Standing and putting on her Northface, she slid out of the compartment and wandered down the hallway. She thought she’d seen a dining cart when she boarded the train, and she was kind of hungry. When was the last time she’d eaten? Yesterday? That sounded right.
When she finally found the dining compartment, it was almost empty, save for a single man in a booth, flipping through yesterday’s paper and sipping a cup of black-as-sin coffee, and the waiter. She sat down in the furthest seat from the man, and waited for the waiter to come, a tired guy who looked like he needed a few hours of sleep, too.
“A coffee and… do you have any Poptarts or anything? Something sweet?” she asked. After her nightmares, Mom could somehow sense her panic and come into her room with a cinnabun or a cookie she’d baked the day before. The sweetness soothed her. It was strange, but she always chalked that up to just that―being strange.

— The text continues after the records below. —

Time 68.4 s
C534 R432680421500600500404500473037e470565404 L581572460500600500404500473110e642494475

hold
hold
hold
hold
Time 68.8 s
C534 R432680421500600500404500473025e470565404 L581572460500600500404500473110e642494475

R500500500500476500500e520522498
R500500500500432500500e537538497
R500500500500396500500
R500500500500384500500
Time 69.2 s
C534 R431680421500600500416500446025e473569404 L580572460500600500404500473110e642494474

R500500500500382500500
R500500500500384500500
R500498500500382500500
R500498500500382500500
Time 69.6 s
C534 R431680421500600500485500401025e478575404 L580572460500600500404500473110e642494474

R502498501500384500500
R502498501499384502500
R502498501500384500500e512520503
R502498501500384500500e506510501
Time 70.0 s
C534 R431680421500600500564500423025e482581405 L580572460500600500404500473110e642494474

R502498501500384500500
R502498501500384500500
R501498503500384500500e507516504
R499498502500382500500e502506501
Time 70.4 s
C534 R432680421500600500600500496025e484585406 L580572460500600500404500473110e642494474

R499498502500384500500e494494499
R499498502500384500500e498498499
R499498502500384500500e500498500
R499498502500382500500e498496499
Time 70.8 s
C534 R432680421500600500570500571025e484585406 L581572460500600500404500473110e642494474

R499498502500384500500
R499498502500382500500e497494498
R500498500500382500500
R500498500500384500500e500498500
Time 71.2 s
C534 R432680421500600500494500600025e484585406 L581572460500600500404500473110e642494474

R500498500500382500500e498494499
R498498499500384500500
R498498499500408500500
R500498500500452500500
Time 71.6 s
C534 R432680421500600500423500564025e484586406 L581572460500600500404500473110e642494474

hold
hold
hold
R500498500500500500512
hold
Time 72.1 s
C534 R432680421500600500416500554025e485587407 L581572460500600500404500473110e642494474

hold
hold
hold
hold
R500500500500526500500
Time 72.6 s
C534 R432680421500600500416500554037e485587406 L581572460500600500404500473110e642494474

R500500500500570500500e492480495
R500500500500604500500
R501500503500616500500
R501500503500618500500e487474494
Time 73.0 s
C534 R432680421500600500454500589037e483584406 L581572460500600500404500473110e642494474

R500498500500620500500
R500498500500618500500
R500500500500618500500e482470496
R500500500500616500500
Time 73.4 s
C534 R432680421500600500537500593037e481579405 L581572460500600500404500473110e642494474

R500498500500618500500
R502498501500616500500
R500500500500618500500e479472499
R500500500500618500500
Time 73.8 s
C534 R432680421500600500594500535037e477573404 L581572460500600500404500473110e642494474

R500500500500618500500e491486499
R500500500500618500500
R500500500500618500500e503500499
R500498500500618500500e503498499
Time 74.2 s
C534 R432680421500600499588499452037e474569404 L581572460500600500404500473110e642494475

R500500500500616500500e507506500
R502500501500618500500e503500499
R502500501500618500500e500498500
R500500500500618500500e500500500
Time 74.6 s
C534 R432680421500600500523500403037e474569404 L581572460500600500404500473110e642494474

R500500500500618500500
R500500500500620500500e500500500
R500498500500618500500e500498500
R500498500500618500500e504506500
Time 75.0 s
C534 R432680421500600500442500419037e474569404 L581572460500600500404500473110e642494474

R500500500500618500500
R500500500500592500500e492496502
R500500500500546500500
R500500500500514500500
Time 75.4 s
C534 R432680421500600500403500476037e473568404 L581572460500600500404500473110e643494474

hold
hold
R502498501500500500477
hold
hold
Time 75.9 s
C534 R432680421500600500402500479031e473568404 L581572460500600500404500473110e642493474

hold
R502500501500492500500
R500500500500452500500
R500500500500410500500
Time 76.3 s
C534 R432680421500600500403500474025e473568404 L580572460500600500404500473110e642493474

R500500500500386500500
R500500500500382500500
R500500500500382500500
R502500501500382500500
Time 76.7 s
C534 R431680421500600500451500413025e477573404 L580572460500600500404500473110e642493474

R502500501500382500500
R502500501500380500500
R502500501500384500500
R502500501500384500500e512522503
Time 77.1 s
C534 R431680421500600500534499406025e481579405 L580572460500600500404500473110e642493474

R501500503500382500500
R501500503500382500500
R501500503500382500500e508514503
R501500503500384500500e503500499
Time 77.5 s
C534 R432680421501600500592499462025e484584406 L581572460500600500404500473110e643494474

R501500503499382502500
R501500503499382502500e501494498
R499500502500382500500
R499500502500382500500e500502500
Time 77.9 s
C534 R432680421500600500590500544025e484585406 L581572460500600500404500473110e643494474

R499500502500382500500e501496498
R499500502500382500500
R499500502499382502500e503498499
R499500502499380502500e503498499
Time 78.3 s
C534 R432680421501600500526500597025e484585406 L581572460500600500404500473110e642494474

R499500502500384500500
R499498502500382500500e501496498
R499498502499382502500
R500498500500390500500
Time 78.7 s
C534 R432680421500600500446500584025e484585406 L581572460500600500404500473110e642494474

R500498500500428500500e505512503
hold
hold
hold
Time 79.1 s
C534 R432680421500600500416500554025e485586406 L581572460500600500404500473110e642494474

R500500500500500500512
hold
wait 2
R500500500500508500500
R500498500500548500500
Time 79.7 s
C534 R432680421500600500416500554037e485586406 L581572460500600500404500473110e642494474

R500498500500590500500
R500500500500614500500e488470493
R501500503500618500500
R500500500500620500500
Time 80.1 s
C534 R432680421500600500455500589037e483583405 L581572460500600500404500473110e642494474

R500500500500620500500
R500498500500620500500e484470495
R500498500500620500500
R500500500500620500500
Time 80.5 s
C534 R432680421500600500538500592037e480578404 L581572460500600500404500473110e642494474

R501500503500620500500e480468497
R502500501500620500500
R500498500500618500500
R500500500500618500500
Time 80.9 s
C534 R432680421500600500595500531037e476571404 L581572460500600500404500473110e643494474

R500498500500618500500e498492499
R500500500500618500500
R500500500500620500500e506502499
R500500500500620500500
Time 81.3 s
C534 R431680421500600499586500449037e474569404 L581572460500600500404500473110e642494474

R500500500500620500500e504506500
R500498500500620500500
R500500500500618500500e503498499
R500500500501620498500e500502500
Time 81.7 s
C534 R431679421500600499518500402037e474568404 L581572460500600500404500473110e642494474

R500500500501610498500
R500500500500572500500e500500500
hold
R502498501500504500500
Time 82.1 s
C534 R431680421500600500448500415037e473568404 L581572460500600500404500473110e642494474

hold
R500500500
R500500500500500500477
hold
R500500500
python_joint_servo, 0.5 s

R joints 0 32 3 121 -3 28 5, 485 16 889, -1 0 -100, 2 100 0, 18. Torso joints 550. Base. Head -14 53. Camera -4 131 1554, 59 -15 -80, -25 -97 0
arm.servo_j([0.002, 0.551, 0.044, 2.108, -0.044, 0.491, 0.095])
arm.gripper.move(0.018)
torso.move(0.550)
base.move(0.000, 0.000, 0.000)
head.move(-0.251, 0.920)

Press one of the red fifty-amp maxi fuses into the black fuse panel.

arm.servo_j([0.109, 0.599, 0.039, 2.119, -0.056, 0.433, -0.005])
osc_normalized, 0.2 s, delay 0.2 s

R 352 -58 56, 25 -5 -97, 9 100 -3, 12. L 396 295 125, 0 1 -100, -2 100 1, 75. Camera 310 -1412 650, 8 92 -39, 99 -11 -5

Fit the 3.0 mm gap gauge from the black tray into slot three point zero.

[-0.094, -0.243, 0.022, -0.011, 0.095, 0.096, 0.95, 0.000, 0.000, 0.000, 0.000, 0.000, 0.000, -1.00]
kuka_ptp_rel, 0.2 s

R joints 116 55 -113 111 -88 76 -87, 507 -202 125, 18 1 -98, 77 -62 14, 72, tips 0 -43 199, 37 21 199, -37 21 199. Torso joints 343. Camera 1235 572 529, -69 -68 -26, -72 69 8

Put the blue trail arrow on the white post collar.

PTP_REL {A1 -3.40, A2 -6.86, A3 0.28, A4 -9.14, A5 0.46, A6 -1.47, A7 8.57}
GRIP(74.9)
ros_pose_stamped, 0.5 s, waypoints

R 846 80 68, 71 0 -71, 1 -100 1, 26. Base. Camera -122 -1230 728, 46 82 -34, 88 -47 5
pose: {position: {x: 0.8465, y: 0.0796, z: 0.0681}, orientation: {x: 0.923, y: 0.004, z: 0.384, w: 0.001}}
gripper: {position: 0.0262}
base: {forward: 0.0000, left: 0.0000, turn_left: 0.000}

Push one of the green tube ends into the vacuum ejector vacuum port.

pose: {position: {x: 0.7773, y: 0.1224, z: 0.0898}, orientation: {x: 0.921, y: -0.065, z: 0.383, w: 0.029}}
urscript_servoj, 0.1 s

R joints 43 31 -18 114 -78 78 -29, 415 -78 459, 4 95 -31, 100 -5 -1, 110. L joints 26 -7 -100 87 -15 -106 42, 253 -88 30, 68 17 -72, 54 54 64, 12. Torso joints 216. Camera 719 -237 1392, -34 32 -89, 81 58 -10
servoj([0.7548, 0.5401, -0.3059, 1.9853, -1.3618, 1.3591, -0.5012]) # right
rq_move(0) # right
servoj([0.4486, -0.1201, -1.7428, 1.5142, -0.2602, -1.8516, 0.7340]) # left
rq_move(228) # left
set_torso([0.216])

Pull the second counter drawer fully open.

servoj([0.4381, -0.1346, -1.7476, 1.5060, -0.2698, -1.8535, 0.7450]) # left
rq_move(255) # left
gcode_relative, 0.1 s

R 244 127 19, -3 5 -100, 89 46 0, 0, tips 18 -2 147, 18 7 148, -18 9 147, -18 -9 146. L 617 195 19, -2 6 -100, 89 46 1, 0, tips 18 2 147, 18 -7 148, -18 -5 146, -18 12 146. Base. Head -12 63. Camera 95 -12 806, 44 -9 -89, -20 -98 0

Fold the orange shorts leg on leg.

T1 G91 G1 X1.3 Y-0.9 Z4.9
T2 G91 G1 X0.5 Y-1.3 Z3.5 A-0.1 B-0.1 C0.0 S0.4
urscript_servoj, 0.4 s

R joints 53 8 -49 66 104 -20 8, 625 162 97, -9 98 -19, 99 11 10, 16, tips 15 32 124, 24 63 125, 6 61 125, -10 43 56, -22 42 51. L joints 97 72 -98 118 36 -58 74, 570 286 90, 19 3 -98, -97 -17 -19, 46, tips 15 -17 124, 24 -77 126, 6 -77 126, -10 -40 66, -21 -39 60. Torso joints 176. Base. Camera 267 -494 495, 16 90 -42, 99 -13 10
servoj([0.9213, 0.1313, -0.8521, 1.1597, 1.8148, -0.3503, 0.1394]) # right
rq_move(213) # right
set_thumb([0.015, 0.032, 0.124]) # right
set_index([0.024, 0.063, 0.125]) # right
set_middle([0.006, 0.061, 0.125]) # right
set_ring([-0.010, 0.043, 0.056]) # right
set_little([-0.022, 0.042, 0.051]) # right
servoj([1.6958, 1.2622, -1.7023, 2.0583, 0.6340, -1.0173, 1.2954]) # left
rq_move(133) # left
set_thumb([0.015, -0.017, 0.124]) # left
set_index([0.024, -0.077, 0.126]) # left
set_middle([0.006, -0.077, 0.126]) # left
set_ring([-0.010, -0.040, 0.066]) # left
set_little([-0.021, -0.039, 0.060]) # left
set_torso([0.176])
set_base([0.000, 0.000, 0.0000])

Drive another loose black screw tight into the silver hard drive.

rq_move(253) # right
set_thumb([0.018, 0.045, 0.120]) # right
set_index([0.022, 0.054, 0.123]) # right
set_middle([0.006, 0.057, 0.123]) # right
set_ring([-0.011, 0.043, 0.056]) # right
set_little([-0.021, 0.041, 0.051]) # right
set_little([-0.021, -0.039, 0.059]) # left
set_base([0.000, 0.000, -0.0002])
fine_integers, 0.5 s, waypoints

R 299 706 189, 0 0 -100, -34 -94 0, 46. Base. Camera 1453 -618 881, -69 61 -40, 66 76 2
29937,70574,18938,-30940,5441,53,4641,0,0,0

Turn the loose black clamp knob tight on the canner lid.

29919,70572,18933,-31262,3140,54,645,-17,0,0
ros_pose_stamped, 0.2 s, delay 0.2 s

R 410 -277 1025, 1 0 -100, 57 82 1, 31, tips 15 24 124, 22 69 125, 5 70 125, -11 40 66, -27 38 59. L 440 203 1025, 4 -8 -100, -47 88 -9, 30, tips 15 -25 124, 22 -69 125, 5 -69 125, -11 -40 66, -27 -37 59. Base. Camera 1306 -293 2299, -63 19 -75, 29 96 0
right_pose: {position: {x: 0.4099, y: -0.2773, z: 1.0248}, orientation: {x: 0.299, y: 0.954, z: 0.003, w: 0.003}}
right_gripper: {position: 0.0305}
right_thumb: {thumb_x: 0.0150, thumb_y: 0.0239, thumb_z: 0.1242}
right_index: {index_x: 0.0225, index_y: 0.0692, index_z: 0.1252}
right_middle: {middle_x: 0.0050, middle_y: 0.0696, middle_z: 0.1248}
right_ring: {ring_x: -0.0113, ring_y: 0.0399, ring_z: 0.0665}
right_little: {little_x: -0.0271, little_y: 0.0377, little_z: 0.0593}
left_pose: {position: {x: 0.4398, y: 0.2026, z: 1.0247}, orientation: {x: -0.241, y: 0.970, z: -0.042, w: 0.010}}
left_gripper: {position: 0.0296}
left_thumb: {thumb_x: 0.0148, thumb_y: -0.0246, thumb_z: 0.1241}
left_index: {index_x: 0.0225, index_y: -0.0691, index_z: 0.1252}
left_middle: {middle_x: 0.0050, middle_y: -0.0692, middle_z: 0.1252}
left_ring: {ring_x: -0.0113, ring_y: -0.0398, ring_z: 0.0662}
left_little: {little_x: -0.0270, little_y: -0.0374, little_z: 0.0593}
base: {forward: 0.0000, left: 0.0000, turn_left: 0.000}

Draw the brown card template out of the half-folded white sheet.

“We have honeybuns,” he said.
“That’d be awesome.”
“Cream and sugar?”
“Nah,” she replied, “I take mine as black as my heart.”
He chuckled. “I’ll have that right up for you, ma’am.”
Ma’am. He must’ve been from the south. She’d lived in South Carolina for a while―Charleston. Her Mom loved it there, and would disappear to the ocean every full moon, and come back just before sunrise. She did a lot of crazy things, now that Mal thought about it. She’d always just chalked it up to her Mom being, well, Mom. She’d never known anything else. Because of the way Mom was, Mal had never gone to the doctor. When she had the sniffles she’d drink a nasty tea, and when she hurt herself she’d slather a salve over it. When she was sad, Mom would twine dandelions into my hair, and when she was happy they would go on picnics and adventures and explore every nook and crevice in the city they occupied.
Home was just a word to Mal. It meant about as much as she meant to the kids at her old school. As much as she evidently meant to her Mom.